IDM/Runbook

From Wikitech
< IDM

Infrastructure

Endpoint Database LDAP DN Servers
Production https://idm.wikimedia.org mariadb://idm@m5-master.eqiad.wmnet:3306/idm cn=bitu,ou=profile,dc=wikimedia,dc=org idm1001/idm2001.wikimedia.org
Staging https://idm-test.wikimedia.org mariadb://idm-test@m5-master.eqiad.wmnet:3306/idm-test cn=bitu,ou=profile,dc=wikimedia,dc=org idm-test1001.wikimedia.org

Bitu is a Django application and runs under uwsgi (see /etc/uwsgi/apps-enabled/bitu.ini or Puppet) for configuration. In front of uwsgi is Apache2, for handling serving of static content and routing to the uwsgi workers. TLS termination is done using Envoy.

Failed services

The Bitu setup consists of two services and a number of systemd timers. The primary services are:

  • uwsgi-bitu - Main UWSGI service, responsible for running the webinterface.
  • rq-bitu - Background worker, pulls jobs from the Redis queues and handle longer running tasks and notifications.

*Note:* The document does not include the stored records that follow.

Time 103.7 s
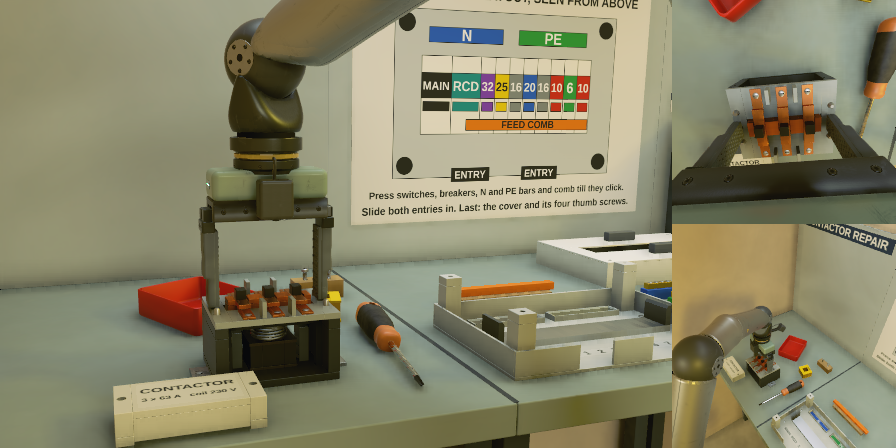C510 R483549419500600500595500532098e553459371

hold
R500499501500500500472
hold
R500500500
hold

Timers currently consist of:

  • sync_bitu_username_block - Pulls block list data from meta and wikitech, this data is used to check signups for undesired usernames.
  • expire_bitu_signups - If a signup has not been activated within a set time frame this job will delete the request, freeing up the username.

Any of the timers, and the rq-bitu service can safely be run/restarted at any time without noticeable user impact or data corruption. Restarting the uwsgi-bitu service will briefly interrupt self-service, but no invalidate user sessions (session information is database backed, and will survive a restart).

If any of the timers contentiously fail create a Phabricator task and tag it with "Bitu".

Failover

Bitu is currently installed on a set of Ganeti VMs, one of which is active at a time. It is possible to fail over to the inactive VM by changing the CNAME idm.wikimedia.org to point to passive host. This is done by modifying the DNS git repository.

Changing the CNAME is sufficient for changing the active webserver, the pair of VMs however also hosts a Redis installation, with one active node and one replica. If you need to reboot, reimage or do maintenance on the active node, the Redis nodes needs to be failed over as well. The Redis configuration is managed by Puppet. The initiate a switch-over update the following two variables in Puppet: profile::idm::redis_master and profile::idm::redis_replicas, see example here: https://gerrit.wikimedia.org/r/c/operations/puppet/+/930763

Debugging on the standby host

In some cases it might be beneficial to debug on the passive IDM host, e.g. when rolling out new version or preparing a switch over. The problem is that both Apache and Django will expect the host header to say idm.wikimedia.org. One solution is to install the ModHeader extension for Firefox and create a rule that adds "Host: idm.wikimedia.org" to your requests, to avoid breaking other sites, also add a filter e.g. "Tab domain filter: idm2001.wikimedia.org".

When authenticating with idp.wikimedia.org you will still be redirected to the current active server, simply change the URL to say idm2001.wikimedia.org (if that's the server you're debugging), the URL will contain the required information for Bitu to authenticate you with the IDP afterwards.

Debug logging

By default we only run with limited logging enabled, but for debugging it can be necessary to increase the logging level. The development configuration shipped with Bitu already enables debug logging to the console. To enable debug logging on staging or production hosts configure the logger as in the example below:

LOGGING = {
    "version": 1,
    "disable_existing_loggers": False,
    "handlers": {
        "file": {
            "level": "DEBUG",
            "class": "logging.FileHandler",
            "filename": "/tmp/bitu_debug.log",
        },
    },
    "loggers": {
        "bitu": {
            "handlers": ["file"],
            "level": "DEBUG",
            "propagate": True,
        },
    },
}

Loggers are configured in /etc/bitu/settings.py.